But how do strictly proper scoring rules apply to multi-label classification?

There are various ways of application, and to explain the two which I find most insightful I borrow the two major "problem transformation methods" for multi-label classification which are mentioned in the corresponding Wikipedia article.

1) Transformation into multi-class classification

This essentially means that we do classification on the label powerset, i.e. instead of looking at $k$ labels we consider $2^k$ categories which reflect all possible label combinations. For instance, if the labels can be ${a,b}$ we would use the categories $\{\emptyset, \{a\}, \{b\}, \{a,b\} \}$. We could then require multi-label classifications to come in the form of probability distributions on the label powerset. See also Ben's answer to What is the statistical model for a multi-label problem?. These probability distributions can be evaluated via proper scoring rules:

Let $m=2^k$ be the size of the label powerset and assume $p = (p_1, \ldots, p_m)$ are probabilities for the different label combinations. Let $l$ be a labelling and $i(l)$ the index of the label combination which corresponds to $l$ (so in our example above $i(\{a\}) = 2$). Two popular examples:

The multi-label log score / cross entropy loss is

$$ S_{\log} (p, l) = - \log ( p_{i(l)} ) $$

If we have $n$ datapoints $l_1, \ldots, l_n$, then using the average $S_{\log}$ of the data can be interpreted as the log-likelihood of a multinomial distribution with $n$ trials, $m=2^k$ possible events and probabilities $p_1, \ldots, p_m$.

Alternatively, the multi-label probability/quadratic score is $$ S_q (p, l) = \sum_{j=1}^{m} ( p_j - \mathbb{I} \{j = i(l) \} )^2 $$

Both are strictly proper scoring rules, since they are just known scoring rules applied to a certain discrete distribution.

2) Transformation into binary classifications

In this case we have simply $k$ probability forecasting problems which share one observation. Hence, we can apply (strictly) proper scoring rules to each individual label forecast. Assume $p= (p_1, \ldots, p_k)$, where $p_i$ is the probability that label $i$ is present (The components of $p$ do not sum to 1!) Let $S: [0,1] \times {0,1} \to \mathbb{R}$ be a (strictly) proper scoring rule for probabilities and let $y(l)$ be the vector which indicates which label is present (so in our example above $y(\{a\}) = (1, 0)$ and $y(\{a,b\}) = (1,1)$.) Then $$ S_\mathrm{bin} (p, l) = \sum_{j=1}^{k} S(p_j, (y(l))_j ) $$ is a proper scoring rule. For $S$ we could for example use the log score or the Brier score.

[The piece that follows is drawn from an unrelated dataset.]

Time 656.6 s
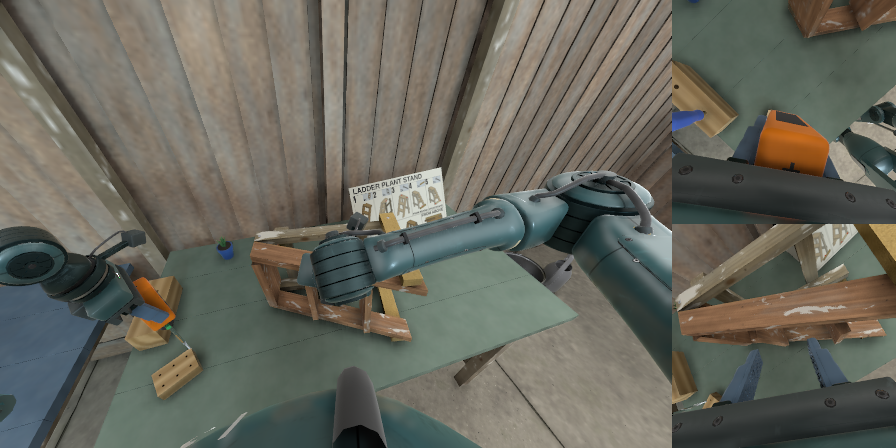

Using this evaluation approach does not imply that we assume the labels occur independently. It means that we ignore the information on label dependence in the evaluation. Thinking about it in the sense of full probability distributions as discussed in 1) we only evaluate the marginals of the full distribution. As a result, a model which gets the marginals right, but dependence wrong, can achieve the same score as the best possible model which takes independence into account.

Ignoring dependence in the evaluation ignores information, but it has the advantage that it simplifies the evaluation. In particular, it allows for easy assessment of calibration and computation of score decompositions, since these are well-known for binary problems.

In comparison to a standard multi-class setting, I see no drawbacks or advantages of proper scoring rules. The only difference is the size of the possible observations ($k$ vs $2^k$), which can make the evaluation expensive to compute.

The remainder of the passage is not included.